Document Type


Publication Date

Spring 2016




University of Nevada Las Vegas




Numerous studies have pointed to the skewed picture of trial courts' workload, management, and disposition of cases that exists from examining Westlaw and Lexis opinions alone, akin to navigating the iceberg from its tip.4 But submerged precedent pushes docketology in an uncharted direction by identifying a mass of reasoned opinions-putative precedent and not mere evidence of decision-making-that exist only on dockets. Submerged precedent thus raises the specter that docket-based research may be necessary in some areas to ascertain an accurate picture of the law itself not just trial courts' administration of it.

The existence of a submerged body of reasoned law carries the potential to destabilize our system of precedent and undermine the system's animating pnnciples of fairness, efficiency, and legitimacy by obscuring decisional law. To investigate whether these threats to the precedential system from submergence have materialized, this article presents an analysis of a sample of opinions: remand decisions from two district courts over seven years, all adjudicating federal-question removals of state-law claims. The study found that 30 percent of all reasoned opinions are submerged on dockets (and 44 percent of all decisions contain no reasoning at all). Looking purely at outcome measures (whether to grant or deny remand), the existence of submerged precedent distorts the picture of remand rates. In this sample, for example, reasoned opinions concerned with Employee Retirement Income Security Act (ERISA) federal questions remanded the case 63.67 percent of the time. Looking only in Westlaw, the remand rate drops to 46.67 percent, while 100 percent of the submerged cases were remanded.

Beyond just outcome measures, submerging reasoned opinions from public view carries the potential to skew the substantive law and permit inequitable adjudication. Although the small sample gathered here raises far more questions than it has the power to answer, several factors appear relevant to submergence: structure of legal tests, managerial discretion, party sophistication, and insulation from appeal.
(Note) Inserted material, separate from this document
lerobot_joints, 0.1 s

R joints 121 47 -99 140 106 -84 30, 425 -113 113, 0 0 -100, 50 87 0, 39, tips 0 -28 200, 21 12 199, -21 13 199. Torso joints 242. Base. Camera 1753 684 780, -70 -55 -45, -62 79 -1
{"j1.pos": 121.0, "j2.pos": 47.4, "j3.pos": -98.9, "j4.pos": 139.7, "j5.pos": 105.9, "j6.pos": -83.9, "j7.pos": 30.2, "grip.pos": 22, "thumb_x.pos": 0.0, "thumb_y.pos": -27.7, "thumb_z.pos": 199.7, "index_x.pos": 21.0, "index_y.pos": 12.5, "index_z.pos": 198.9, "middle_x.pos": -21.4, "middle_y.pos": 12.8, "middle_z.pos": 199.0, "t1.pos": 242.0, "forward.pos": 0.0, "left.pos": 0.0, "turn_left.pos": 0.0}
Given these observations, there may be an ideal role for submerged precedent to play. As technology democratizes access to court opinions and eliminates traditional justifications for selective publication in bound volumes, these reflections on the balance between submergence and availability acquire even greater urgency. The E-Government Act of 2002 mandated online public access to federal courts' "written opinions," 5 catalyzing the federal courts to digitize their dockets and build the Public Access to Court Electronic Records (PACER) database for public access.6 BloombergLaw has added a more facile docket search interface for a fee, and the United States Government Printing Office has just branched out into free online access to court opinions through an FDSys pilot project. Yet the march toward unfettered public access to court decisions thus far has sidestepped thoughtful consideration of the interplay between technology, access, and precedent theory, while tacitly permitting submergence of reasoned opinions.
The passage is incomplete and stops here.